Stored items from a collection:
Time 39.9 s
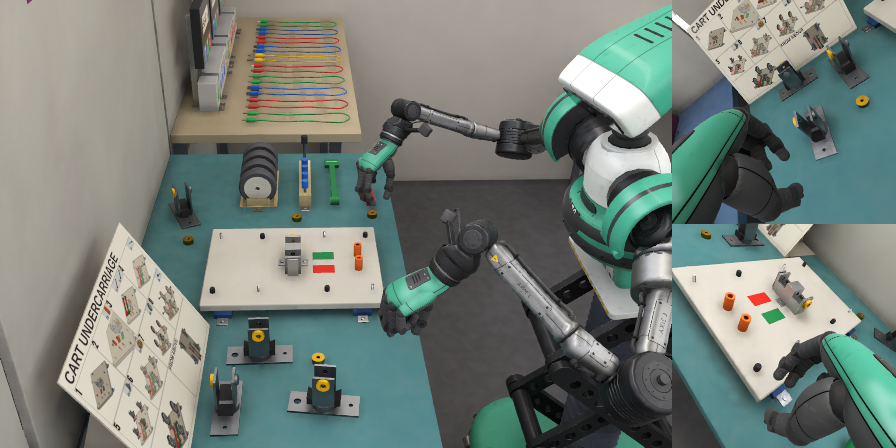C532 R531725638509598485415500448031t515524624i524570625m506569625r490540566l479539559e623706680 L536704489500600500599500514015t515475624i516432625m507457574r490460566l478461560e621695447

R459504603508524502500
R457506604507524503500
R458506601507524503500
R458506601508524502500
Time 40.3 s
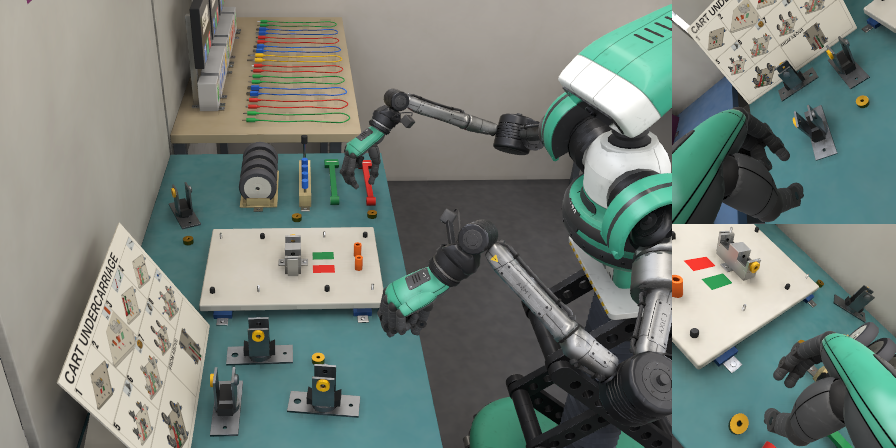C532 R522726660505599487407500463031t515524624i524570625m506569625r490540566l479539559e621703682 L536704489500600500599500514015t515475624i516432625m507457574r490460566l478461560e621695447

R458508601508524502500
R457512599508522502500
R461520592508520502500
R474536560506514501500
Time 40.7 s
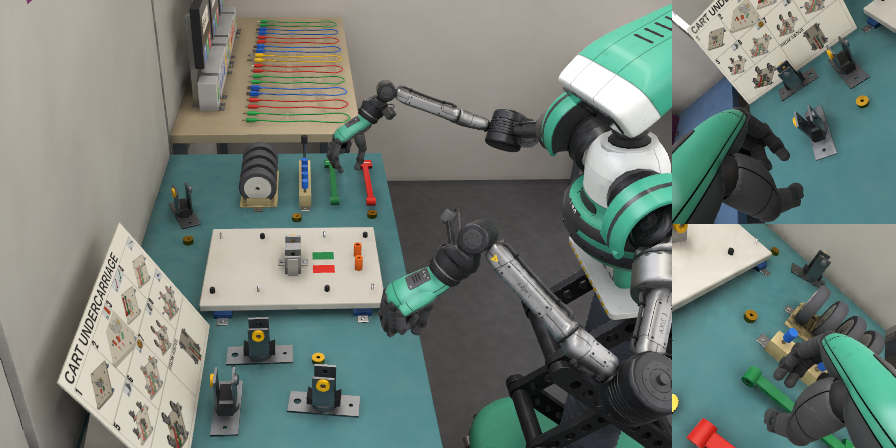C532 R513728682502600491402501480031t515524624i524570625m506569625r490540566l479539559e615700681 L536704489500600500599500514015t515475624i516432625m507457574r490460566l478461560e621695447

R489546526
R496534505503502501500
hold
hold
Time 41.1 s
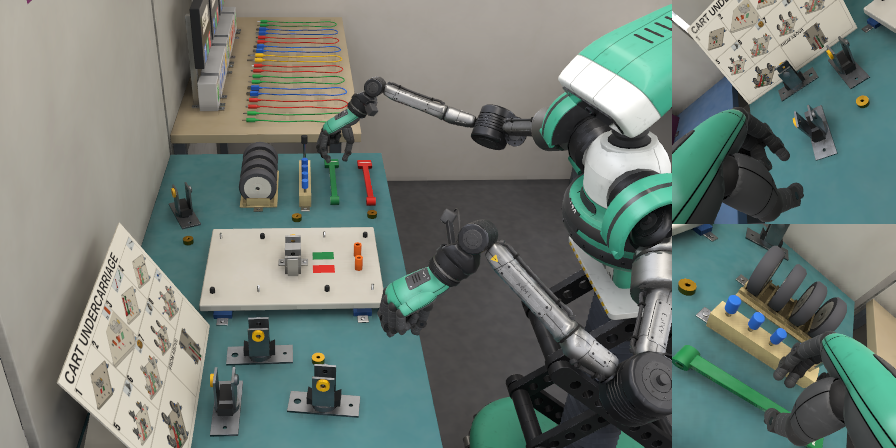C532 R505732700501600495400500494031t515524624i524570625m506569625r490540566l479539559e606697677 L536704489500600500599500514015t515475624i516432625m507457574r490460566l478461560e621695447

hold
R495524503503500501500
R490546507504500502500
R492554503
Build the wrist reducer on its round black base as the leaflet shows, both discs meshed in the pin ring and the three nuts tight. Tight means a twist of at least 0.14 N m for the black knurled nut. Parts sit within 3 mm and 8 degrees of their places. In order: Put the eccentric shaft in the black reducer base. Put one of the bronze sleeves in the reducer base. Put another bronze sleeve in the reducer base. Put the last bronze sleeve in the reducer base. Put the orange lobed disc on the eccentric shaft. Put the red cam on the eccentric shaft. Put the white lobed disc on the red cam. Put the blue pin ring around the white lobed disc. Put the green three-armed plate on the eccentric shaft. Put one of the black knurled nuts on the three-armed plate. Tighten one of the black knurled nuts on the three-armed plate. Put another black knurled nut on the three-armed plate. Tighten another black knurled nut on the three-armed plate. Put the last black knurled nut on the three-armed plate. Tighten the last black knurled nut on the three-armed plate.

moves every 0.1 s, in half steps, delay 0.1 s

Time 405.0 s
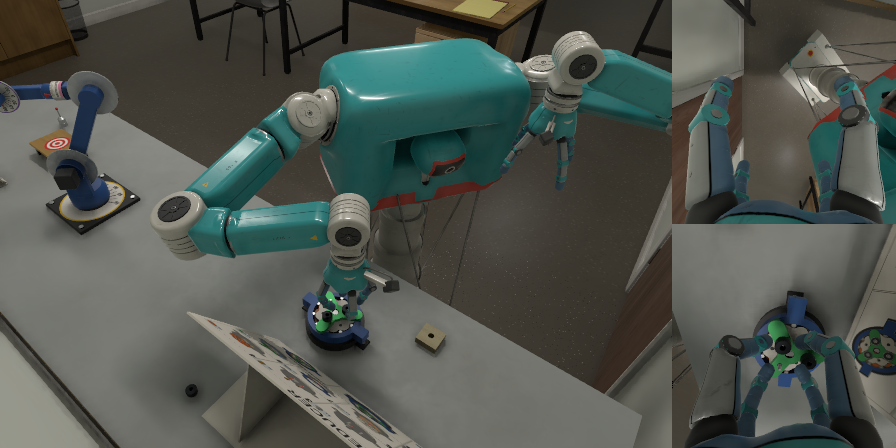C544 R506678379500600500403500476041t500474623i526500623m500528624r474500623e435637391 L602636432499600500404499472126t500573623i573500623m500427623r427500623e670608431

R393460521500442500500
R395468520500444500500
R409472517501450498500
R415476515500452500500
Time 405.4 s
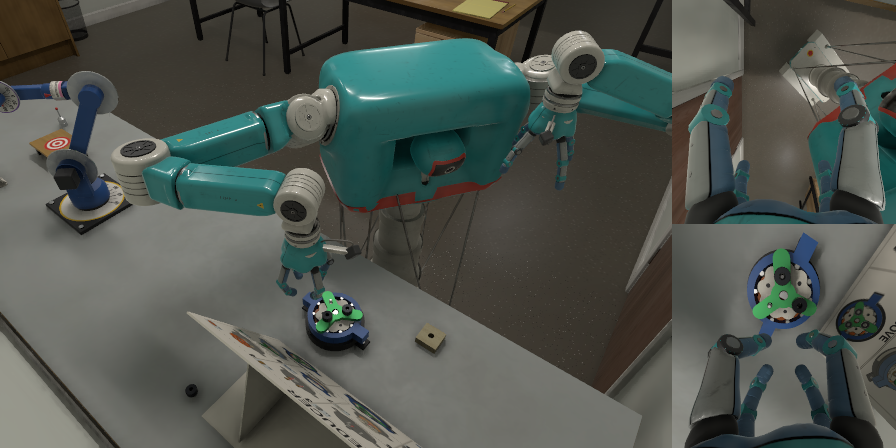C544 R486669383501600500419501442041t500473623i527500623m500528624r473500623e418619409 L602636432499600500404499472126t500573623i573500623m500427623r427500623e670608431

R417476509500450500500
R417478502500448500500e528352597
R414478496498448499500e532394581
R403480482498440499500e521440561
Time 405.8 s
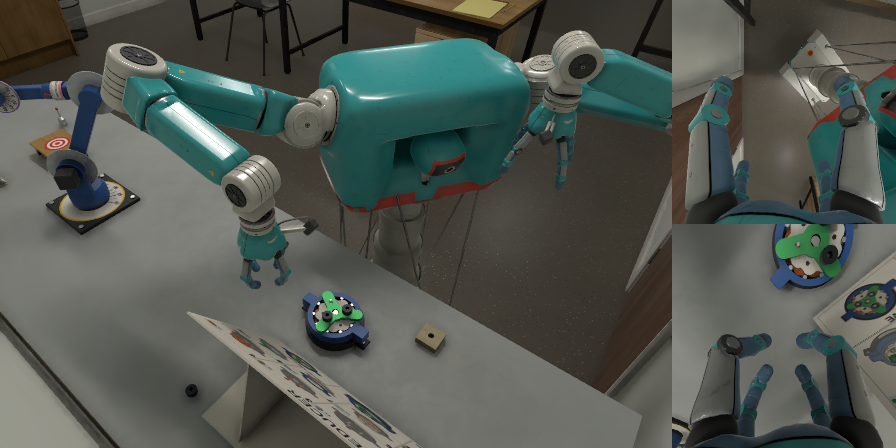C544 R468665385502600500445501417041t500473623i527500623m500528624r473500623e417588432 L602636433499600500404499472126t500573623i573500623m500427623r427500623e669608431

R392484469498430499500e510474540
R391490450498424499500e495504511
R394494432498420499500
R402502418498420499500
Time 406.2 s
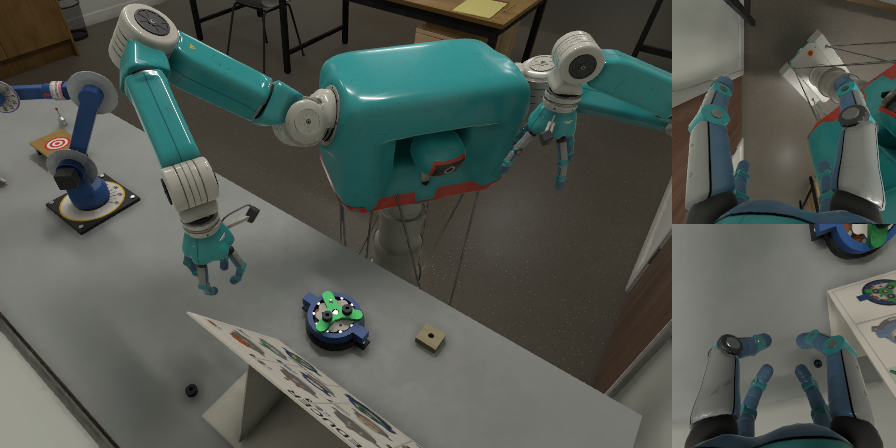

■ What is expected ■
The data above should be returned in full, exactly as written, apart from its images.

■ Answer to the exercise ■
Time 39.9 s
C532 R531725638509598485415500448031t515524624i524570625m506569625r490540566l479539559e623706680 L536704489500600500599500514015t515475624i516432625m507457574r490460566l478461560e621695447

R459504603508524502500
R457506604507524503500
R458506601507524503500
R458506601508524502500
Time 40.3 s
C532 R522726660505599487407500463031t515524624i524570625m506569625r490540566l479539559e621703682 L536704489500600500599500514015t515475624i516432625m507457574r490460566l478461560e621695447

R458508601508524502500
R457512599508522502500
R461520592508520502500
R474536560506514501500
Time 40.7 s
C532 R513728682502600491402501480031t515524624i524570625m506569625r490540566l479539559e615700681 L536704489500600500599500514015t515475624i516432625m507457574r490460566l478461560e621695447

R489546526
R496534505503502501500
hold
hold
Time 41.1 s
C532 R505732700501600495400500494031t515524624i524570625m506569625r490540566l479539559e606697677 L536704489500600500599500514015t515475624i516432625m507457574r490460566l478461560e621695447

hold
R495524503503500501500
R490546507504500502500
R492554503
Build the wrist reducer on its round black base as the leaflet shows, both discs meshed in the pin ring and the three nuts tight. Tight means a twist of at least 0.14 N m for the black knurled nut. Parts sit within 3 mm and 8 degrees of their places. In order: Put the eccentric shaft in the black reducer base. Put one of the bronze sleeves in the reducer base. Put another bronze sleeve in the reducer base. Put the last bronze sleeve in the reducer base. Put the orange lobed disc on the eccentric shaft. Put the red cam on the eccentric shaft. Put the white lobed disc on the red cam. Put the blue pin ring around the white lobed disc. Put the green three-armed plate on the eccentric shaft. Put one of the black knurled nuts on the three-armed plate. Tighten one of the black knurled nuts on the three-armed plate. Put another black knurled nut on the three-armed plate. Tighten another black knurled nut on the three-armed plate. Put the last black knurled nut on the three-armed plate. Tighten the last black knurled nut on the three-armed plate.

moves every 0.1 s, in half steps, delay 0.1 s

Time 405.0 s
C544 R506678379500600500403500476041t500474623i526500623m500528624r474500623e435637391 L602636432499600500404499472126t500573623i573500623m500427623r427500623e670608431

R393460521500442500500
R395468520500444500500
R409472517501450498500
R415476515500452500500
Time 405.4 s
C544 R486669383501600500419501442041t500473623i527500623m500528624r473500623e418619409 L602636432499600500404499472126t500573623i573500623m500427623r427500623e670608431

R417476509500450500500
R417478502500448500500e528352597
R414478496498448499500e532394581
R403480482498440499500e521440561
Time 405.8 s
C544 R468665385502600500445501417041t500473623i527500623m500528624r473500623e417588432 L602636433499600500404499472126t500573623i573500623m500427623r427500623e669608431

R392484469498430499500e510474540
R391490450498424499500e495504511
R394494432498420499500
R402502418498420499500
Time 406.2 s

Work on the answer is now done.